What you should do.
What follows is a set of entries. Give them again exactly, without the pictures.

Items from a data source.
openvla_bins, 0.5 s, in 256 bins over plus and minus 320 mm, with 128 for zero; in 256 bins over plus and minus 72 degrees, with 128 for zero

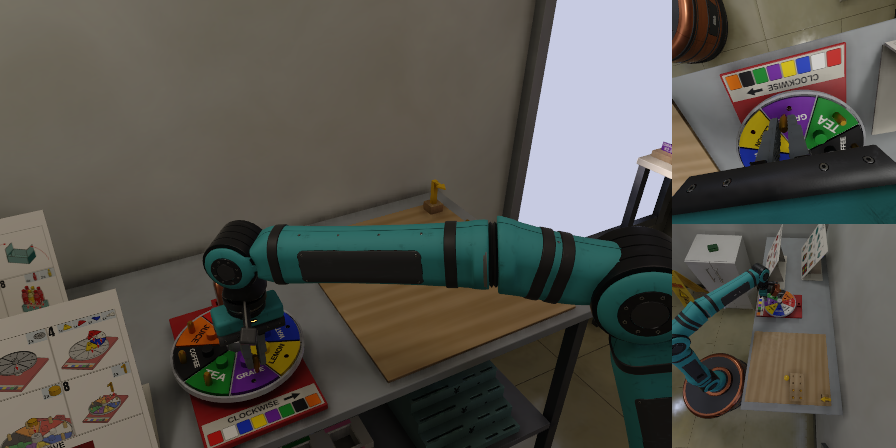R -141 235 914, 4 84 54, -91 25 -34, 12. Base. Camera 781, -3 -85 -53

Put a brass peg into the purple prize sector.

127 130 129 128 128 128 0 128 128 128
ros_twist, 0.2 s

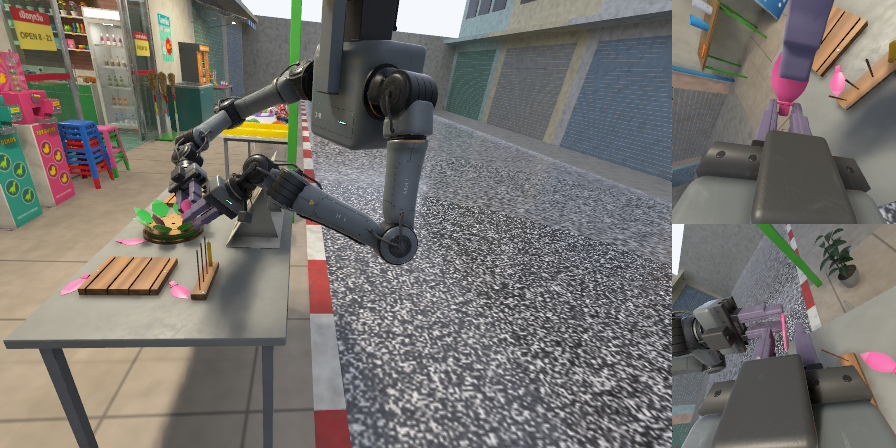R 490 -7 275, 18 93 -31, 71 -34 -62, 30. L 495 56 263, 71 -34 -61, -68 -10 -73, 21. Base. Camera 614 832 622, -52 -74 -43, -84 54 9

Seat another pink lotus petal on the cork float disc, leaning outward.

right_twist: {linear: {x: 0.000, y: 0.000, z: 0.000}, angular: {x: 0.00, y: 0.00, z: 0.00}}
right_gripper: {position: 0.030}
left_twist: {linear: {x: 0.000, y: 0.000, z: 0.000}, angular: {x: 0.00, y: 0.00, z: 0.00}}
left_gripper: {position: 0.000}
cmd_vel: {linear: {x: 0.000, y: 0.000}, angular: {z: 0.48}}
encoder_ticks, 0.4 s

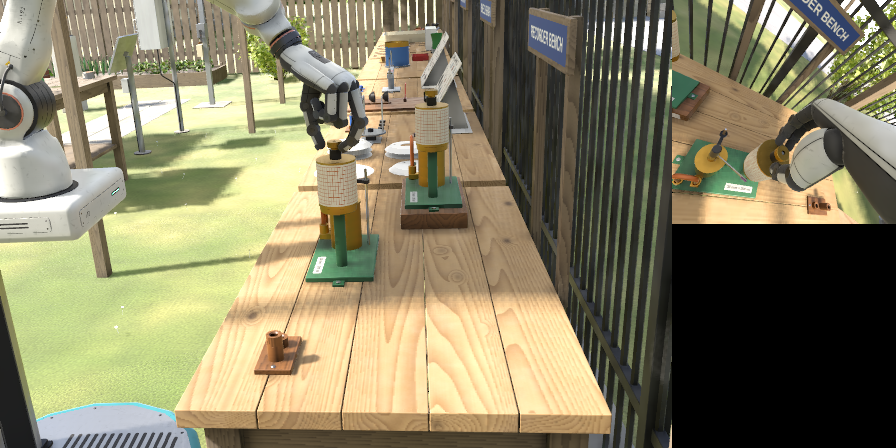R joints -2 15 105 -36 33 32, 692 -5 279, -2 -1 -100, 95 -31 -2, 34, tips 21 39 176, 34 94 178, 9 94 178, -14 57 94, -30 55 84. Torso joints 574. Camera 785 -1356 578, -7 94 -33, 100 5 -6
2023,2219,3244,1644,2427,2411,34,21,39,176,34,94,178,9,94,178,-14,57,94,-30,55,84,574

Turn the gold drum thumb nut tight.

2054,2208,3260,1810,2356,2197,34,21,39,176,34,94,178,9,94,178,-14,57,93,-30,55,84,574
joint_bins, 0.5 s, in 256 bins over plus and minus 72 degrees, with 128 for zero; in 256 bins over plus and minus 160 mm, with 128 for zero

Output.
openvla_bins, 0.5 s, in 256 bins over plus and minus 320 mm, with 128 for zero; in 256 bins over plus and minus 72 degrees, with 128 for zero

R -141 235 914, 4 84 54, -91 25 -34, 12. Base. Camera 781, -3 -85 -53

Put a brass peg into the purple prize sector.

127 130 129 128 128 128 0 128 128 128
ros_twist, 0.2 s

R 490 -7 275, 18 93 -31, 71 -34 -62, 30. L 495 56 263, 71 -34 -61, -68 -10 -73, 21. Base. Camera 614 832 622, -52 -74 -43, -84 54 9

Seat another pink lotus petal on the cork float disc, leaning outward.

right_twist: {linear: {x: 0.000, y: 0.000, z: 0.000}, angular: {x: 0.00, y: 0.00, z: 0.00}}
right_gripper: {position: 0.030}
left_twist: {linear: {x: 0.000, y: 0.000, z: 0.000}, angular: {x: 0.00, y: 0.00, z: 0.00}}
left_gripper: {position: 0.000}
cmd_vel: {linear: {x: 0.000, y: 0.000}, angular: {z: 0.48}}
encoder_ticks, 0.4 s

R joints -2 15 105 -36 33 32, 692 -5 279, -2 -1 -100, 95 -31 -2, 34, tips 21 39 176, 34 94 178, 9 94 178, -14 57 94, -30 55 84. Torso joints 574. Camera 785 -1356 578, -7 94 -33, 100 5 -6
2023,2219,3244,1644,2427,2411,34,21,39,176,34,94,178,9,94,178,-14,57,94,-30,55,84,574

Turn the gold drum thumb nut tight.

2054,2208,3260,1810,2356,2197,34,21,39,176,34,94,178,9,94,178,-14,57,93,-30,55,84,574
joint_bins, 0.5 s, in 256 bins over plus and minus 72 degrees, with 128 for zero; in 256 bins over plus and minus 160 mm, with 128 for zero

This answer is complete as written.